Nowe kino moralnego niepokoju

Uważam nawet, że powinien być on puszczany nastolatkom w szkołach – ku przestrodze. By mogli zrozumieć i zobrazować sobie, czym jest zjawisko hejtu, jak jest groźne i do czego może prowadzić. Nie jest to jednak edukacyjny czy umoralniający film dla dzieci, dla tzw. gimbazy. To mądra, pouczająca, choć okrutna opowieść, która zainteresuje również dorosłych.

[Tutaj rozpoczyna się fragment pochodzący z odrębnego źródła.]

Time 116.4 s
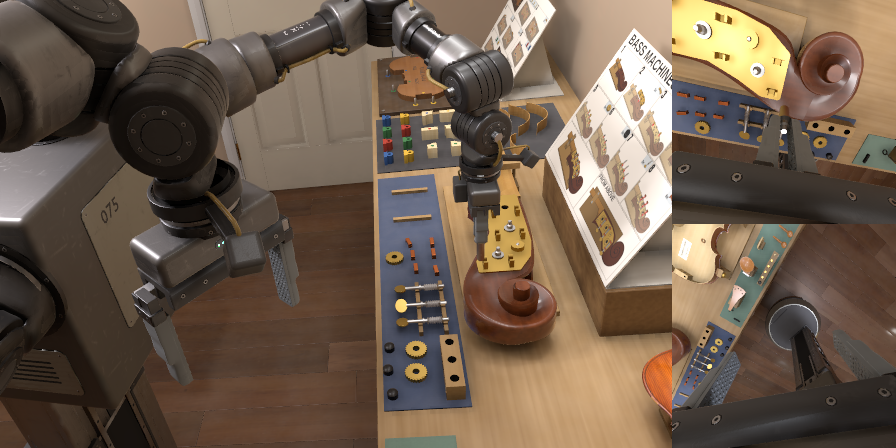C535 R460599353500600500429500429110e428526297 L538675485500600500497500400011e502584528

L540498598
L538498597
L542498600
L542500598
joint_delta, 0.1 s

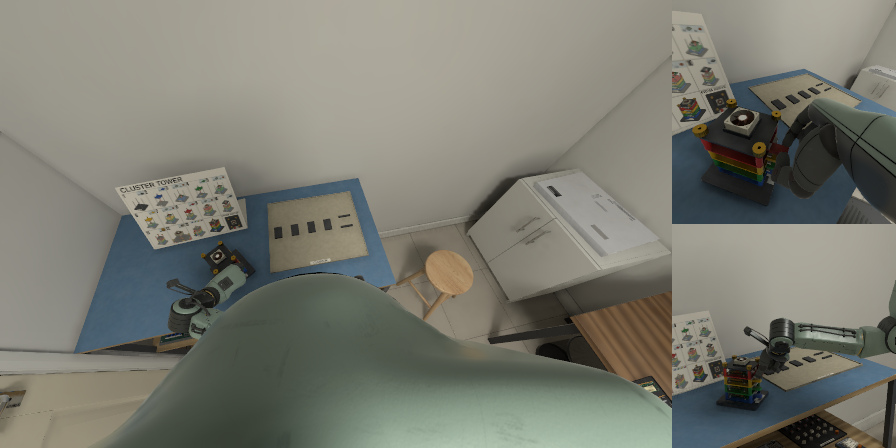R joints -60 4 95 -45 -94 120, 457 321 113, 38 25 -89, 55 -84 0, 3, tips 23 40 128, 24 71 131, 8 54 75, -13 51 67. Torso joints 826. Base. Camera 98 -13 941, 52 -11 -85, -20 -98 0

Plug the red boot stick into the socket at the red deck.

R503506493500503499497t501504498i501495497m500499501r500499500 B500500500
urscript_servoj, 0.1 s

Ta część – w porównaniu do pierwszej „Sali Samobójców” - jest bardziej skierowana właśnie do starszych osób. Ma wiele odniesień do współczesnej politycznej sceny, a może i lepiej określającym słowem byłaby arena polityczna, taka na której toczą się zaciekłe walki. Czasem okupione krwią... Dodatkowo można też zaobserwować tu też wyścig szczurów, pęd po karierę, pieniądze i mroczny świat czarnego PR-u.

hejter jan komasa

Witajcie w naszym świecie

Ale o co cały ten szum, czy hejt? Już wyjaśniam. „Sala Samobójców. Hejter”, czy „Hejter” (bo teraz tytuł skrócono – ze względu na zagraniczną dystrybucję), to drugi z tego cyklu film Jana Komasy. Pierwsza „Sala Samobójców” była filmem zaskakującym, odważnym i takim, jakiego w polskim kinie jeszcze wtedy nie było. Nie tylko chodzi o zgrabne efekty specjalne (co dotychczas u nas kulało), czy innowacyjne wplecenie świata wirtualnego do tego realnego. Ten film był historią o współczesnych nastolatkach – pełną bólu, złości, przełamywania tabu - skierowaną głównie do nich i do ich rodziców. Zrobiony bez słodzenia, lukrowania, bez ściemniania czy czarowania. Choć po części, można było go nawet uznać jako czarną, ale proroczą wizję tego, co dzieje się i dziać się będzie w szkołach oraz domach.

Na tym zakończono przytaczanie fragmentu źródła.